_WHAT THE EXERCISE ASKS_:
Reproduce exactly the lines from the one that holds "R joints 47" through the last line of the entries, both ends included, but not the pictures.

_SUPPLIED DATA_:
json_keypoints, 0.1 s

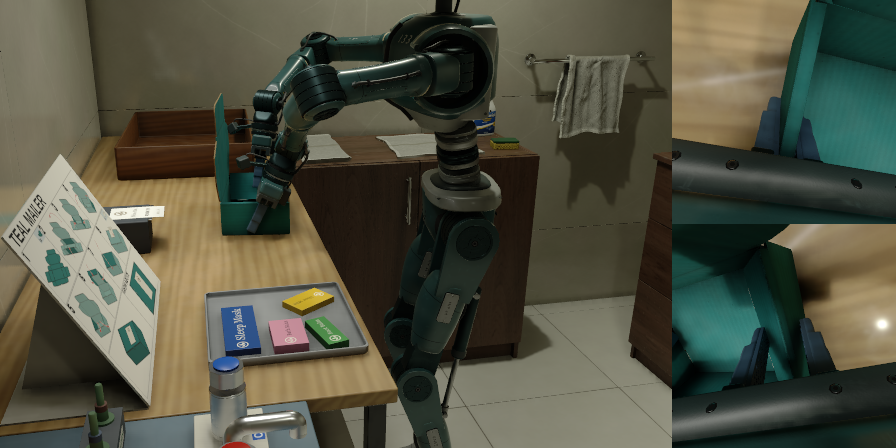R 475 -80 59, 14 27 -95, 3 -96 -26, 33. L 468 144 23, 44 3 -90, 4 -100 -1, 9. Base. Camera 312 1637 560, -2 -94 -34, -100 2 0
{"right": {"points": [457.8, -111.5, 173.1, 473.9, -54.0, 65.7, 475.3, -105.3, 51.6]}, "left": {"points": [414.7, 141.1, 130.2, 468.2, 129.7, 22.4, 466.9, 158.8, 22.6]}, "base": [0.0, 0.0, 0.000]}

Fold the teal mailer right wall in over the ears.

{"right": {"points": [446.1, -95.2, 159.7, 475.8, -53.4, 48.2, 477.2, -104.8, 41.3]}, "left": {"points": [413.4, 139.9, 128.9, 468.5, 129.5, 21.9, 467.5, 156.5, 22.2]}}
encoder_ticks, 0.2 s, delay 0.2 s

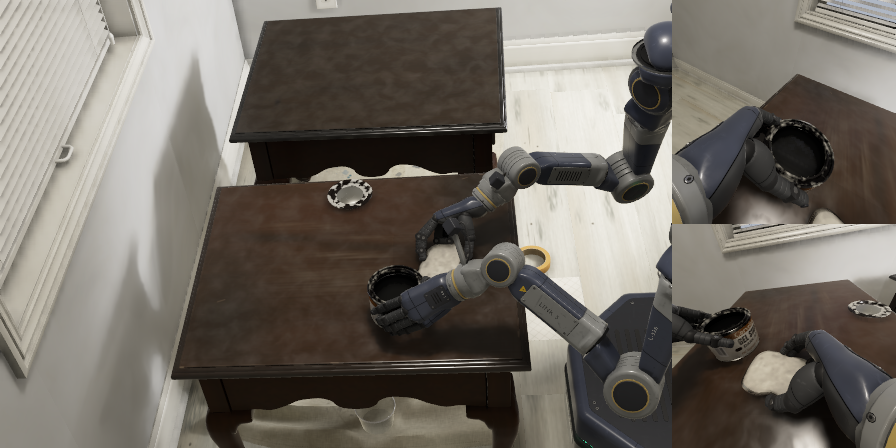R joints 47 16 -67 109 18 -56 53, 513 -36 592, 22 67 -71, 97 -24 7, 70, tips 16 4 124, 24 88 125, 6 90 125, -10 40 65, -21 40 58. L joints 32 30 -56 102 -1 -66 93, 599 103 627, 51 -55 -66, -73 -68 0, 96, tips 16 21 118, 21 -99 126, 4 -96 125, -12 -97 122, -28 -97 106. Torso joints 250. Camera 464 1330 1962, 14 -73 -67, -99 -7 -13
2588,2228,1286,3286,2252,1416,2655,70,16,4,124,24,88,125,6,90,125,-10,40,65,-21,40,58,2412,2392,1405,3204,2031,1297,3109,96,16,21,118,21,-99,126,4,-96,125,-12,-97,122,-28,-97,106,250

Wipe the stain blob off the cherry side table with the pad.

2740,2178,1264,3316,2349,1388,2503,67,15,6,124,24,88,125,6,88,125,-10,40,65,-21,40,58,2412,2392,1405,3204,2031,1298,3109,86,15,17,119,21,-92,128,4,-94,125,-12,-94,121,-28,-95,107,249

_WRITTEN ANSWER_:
R joints 47 16 -67 109 18 -56 53, 513 -36 592, 22 67 -71, 97 -24 7, 70, tips 16 4 124, 24 88 125, 6 90 125, -10 40 65, -21 40 58. L joints 32 30 -56 102 -1 -66 93, 599 103 627, 51 -55 -66, -73 -68 0, 96, tips 16 21 118, 21 -99 126, 4 -96 125, -12 -97 122, -28 -97 106. Torso joints 250. Camera 464 1330 1962, 14 -73 -67, -99 -7 -13
2588,2228,1286,3286,2252,1416,2655,70,16,4,124,24,88,125,6,90,125,-10,40,65,-21,40,58,2412,2392,1405,3204,2031,1297,3109,96,16,21,118,21,-99,126,4,-96,125,-12,-97,122,-28,-97,106,250

Wipe the stain blob off the cherry side table with the pad.

2740,2178,1264,3316,2349,1388,2503,67,15,6,124,24,88,125,6,88,125,-10,40,65,-21,40,58,2412,2392,1405,3204,2031,1298,3109,86,15,17,119,21,-92,128,4,-94,125,-12,-94,121,-28,-95,107,249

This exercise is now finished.